I'd read the book. Like most everyone else, I really enjoyed it. When you love the book, you worry what the movie will do to it.
Fear not, book clubs. Hollywood's The Help is very well done.
The movie gave me nearly the same images I'd conjurred in my head as I'd read the book. I can't recall a better book to big-screen transformation. I was mostly impressed with the Southern accents, too. Southern cliches aren't pounded over the viewer's head, either, but there were just enough Southern sayins' to make it authentic. Sissy Spacek, as Hilly's mama, is wonderful, and reminded me of my own Mamaw when she said, I'm watching my story! That translates, for those of you who don't know, to...watching a soap opera.
Though it's been a while since I read the book, there was nothing I can recall of note that wasn't portrayed in the movie; the screenplay stays very true to Kathryn Stockett's pages. Yes, even the pie...

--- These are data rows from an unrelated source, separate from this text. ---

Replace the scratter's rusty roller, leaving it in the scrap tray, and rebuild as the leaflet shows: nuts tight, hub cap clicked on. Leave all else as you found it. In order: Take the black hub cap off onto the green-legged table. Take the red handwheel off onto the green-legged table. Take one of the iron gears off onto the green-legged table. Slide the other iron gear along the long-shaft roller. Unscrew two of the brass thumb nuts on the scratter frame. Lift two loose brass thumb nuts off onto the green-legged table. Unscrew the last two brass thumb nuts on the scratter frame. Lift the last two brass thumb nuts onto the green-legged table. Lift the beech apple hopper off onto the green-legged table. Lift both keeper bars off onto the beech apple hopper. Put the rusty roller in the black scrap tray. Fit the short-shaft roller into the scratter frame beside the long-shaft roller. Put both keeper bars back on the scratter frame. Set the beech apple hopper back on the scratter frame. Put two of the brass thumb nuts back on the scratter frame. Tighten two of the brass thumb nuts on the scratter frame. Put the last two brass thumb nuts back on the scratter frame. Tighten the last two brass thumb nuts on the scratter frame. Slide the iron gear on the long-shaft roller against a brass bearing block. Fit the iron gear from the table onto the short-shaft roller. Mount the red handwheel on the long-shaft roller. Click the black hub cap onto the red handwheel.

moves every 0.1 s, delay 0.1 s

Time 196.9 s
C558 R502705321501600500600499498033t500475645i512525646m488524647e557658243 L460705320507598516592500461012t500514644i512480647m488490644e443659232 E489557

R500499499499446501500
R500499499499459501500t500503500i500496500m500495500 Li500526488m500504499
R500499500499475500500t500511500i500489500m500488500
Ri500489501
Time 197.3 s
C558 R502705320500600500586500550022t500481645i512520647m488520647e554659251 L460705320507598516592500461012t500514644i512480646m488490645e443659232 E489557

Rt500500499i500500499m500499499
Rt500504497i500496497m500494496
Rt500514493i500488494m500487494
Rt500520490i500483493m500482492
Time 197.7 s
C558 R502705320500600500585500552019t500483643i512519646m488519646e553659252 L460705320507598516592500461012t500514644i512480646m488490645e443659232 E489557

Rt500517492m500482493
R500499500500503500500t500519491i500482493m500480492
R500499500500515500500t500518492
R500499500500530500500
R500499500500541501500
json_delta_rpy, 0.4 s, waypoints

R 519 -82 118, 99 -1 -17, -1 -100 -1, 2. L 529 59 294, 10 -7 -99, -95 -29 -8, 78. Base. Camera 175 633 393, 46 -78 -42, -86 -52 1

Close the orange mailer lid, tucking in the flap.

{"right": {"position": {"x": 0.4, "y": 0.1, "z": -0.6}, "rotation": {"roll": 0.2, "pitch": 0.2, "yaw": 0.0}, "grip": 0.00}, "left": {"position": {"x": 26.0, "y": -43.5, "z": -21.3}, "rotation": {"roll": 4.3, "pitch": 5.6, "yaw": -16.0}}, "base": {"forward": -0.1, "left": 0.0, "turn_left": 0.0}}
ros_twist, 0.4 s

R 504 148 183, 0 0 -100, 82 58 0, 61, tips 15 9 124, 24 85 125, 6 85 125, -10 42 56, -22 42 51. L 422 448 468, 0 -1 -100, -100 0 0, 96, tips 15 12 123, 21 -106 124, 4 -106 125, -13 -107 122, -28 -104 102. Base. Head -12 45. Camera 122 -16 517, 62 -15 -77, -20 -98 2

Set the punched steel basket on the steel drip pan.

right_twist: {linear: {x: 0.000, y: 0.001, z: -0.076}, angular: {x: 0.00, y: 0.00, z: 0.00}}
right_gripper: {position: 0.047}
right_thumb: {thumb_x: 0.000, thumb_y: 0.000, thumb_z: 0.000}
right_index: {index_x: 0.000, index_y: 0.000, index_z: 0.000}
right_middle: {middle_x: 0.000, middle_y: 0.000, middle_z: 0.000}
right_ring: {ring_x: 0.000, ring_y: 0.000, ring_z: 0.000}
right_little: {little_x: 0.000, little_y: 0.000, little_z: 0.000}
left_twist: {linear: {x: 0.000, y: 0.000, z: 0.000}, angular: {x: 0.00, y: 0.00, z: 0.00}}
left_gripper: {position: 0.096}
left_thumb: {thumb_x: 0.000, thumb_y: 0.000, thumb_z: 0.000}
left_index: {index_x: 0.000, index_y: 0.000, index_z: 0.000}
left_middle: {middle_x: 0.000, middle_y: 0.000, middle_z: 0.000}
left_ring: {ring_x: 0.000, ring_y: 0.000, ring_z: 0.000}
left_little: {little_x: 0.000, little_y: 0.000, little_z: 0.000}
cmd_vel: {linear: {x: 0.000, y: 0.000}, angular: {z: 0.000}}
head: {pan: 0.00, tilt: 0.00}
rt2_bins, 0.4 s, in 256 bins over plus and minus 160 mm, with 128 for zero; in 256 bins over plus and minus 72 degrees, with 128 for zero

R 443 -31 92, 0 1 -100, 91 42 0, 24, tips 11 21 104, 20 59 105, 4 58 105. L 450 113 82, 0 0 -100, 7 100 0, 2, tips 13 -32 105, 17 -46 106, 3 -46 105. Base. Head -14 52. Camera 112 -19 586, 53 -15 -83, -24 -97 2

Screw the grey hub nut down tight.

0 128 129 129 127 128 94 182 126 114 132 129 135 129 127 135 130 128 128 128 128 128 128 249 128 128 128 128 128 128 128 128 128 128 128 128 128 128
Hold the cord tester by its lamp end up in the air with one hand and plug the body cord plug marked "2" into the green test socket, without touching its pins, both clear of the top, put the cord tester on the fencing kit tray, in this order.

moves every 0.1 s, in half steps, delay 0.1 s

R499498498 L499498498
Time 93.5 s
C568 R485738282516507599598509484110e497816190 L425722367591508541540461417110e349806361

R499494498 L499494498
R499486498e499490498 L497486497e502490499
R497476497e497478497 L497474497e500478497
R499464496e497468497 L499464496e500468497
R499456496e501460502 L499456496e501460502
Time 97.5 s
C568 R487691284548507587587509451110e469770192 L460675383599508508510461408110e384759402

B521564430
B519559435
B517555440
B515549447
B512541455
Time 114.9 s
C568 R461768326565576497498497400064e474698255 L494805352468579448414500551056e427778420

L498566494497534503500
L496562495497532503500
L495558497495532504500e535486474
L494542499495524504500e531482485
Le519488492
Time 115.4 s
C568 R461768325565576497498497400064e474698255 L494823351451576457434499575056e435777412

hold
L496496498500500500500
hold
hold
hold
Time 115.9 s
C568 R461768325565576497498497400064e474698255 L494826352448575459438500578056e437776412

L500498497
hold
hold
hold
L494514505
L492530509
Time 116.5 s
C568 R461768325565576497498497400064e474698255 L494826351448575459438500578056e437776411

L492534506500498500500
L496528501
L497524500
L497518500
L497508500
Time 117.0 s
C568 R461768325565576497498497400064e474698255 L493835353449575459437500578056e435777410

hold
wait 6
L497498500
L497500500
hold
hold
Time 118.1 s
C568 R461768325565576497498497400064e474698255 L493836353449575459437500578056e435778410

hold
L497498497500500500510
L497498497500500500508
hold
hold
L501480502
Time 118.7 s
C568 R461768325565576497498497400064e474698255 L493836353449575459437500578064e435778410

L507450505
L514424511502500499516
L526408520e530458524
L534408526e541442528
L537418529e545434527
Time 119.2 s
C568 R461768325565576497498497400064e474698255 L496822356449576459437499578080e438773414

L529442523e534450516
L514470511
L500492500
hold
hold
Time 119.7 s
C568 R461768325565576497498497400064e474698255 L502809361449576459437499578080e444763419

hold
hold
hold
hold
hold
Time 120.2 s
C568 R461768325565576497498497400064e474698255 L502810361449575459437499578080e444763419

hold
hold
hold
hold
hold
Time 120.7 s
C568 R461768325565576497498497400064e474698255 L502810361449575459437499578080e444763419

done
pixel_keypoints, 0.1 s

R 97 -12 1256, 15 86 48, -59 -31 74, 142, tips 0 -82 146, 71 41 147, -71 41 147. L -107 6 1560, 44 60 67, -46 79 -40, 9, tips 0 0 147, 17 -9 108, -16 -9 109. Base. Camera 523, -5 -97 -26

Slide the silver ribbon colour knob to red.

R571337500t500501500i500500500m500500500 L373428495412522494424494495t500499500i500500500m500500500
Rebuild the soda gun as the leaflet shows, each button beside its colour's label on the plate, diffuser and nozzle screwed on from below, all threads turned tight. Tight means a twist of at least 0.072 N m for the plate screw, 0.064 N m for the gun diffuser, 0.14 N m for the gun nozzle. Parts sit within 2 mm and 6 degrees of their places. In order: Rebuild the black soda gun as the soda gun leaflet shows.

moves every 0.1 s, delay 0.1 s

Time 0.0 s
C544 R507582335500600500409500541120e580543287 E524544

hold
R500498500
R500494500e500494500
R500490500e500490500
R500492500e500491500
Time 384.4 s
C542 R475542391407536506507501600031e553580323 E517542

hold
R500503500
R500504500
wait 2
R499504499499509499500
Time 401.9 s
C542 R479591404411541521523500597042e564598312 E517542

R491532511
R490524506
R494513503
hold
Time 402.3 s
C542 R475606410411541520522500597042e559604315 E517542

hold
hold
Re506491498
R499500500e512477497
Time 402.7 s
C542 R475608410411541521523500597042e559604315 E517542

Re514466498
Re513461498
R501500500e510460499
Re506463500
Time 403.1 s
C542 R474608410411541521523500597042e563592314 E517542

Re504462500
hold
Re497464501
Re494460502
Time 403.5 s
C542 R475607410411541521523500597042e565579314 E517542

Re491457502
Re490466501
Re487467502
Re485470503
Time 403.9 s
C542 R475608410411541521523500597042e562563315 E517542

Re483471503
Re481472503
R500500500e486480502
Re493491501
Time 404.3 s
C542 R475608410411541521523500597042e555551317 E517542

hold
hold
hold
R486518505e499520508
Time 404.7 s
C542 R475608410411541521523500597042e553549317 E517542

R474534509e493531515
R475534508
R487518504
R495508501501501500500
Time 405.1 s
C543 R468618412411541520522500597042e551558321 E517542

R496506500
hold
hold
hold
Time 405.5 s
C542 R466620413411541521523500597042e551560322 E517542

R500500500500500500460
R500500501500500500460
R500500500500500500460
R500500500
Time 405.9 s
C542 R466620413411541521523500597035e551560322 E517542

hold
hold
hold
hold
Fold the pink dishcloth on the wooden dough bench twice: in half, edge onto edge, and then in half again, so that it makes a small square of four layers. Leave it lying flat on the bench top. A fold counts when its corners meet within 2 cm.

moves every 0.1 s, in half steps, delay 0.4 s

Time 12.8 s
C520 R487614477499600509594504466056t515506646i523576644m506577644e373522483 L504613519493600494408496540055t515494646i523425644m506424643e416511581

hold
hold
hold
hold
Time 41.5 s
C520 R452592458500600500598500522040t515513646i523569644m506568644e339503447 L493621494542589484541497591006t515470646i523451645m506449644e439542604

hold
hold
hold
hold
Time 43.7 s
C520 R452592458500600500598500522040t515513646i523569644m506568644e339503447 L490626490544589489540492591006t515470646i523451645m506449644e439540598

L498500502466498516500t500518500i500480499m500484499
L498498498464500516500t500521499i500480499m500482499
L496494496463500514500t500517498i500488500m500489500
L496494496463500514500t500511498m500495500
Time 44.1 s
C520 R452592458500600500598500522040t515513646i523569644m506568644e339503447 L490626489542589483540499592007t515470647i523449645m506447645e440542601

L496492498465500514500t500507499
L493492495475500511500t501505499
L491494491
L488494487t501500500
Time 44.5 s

When talk of this film began, critics questioned if the movie would dare go there, and really show the ugliest sides of racism down South. While I didn't live then, in 1960s Mississippi, I can't say for sure, but I can say that this isn't a sneak-your-champers-into-the-theater kind of girl's night movie. I'm an expert, and a fan of those kinds of movies. I mean, it not Roots or anything, but if not for the pretty dresses and pretty ladies and the mass appeal already in place from the book, it'd maybe even border on Film. There's no real romance sidebar. There's no shopping scene. As in the book, the story stays centered on the plight and courage of the black maids, Minnie + Abilene, and the white, single, career-focused Skeeter (a minority herself) to take up a cause not endorsed by the Junior League.
You'll hear the N word. You'll gasp a little at things said and done. If you're a white Southern woman, you'll be a little embarassed, even in 2011 'cause we all still know a Miss Hilly...and may even have her on our Christmas card list.
In the end, though, you'll laugh through your tears. And as the credits roll, you just might clap, as everyone in the theater did last night.
The Help opens everywhere August 12.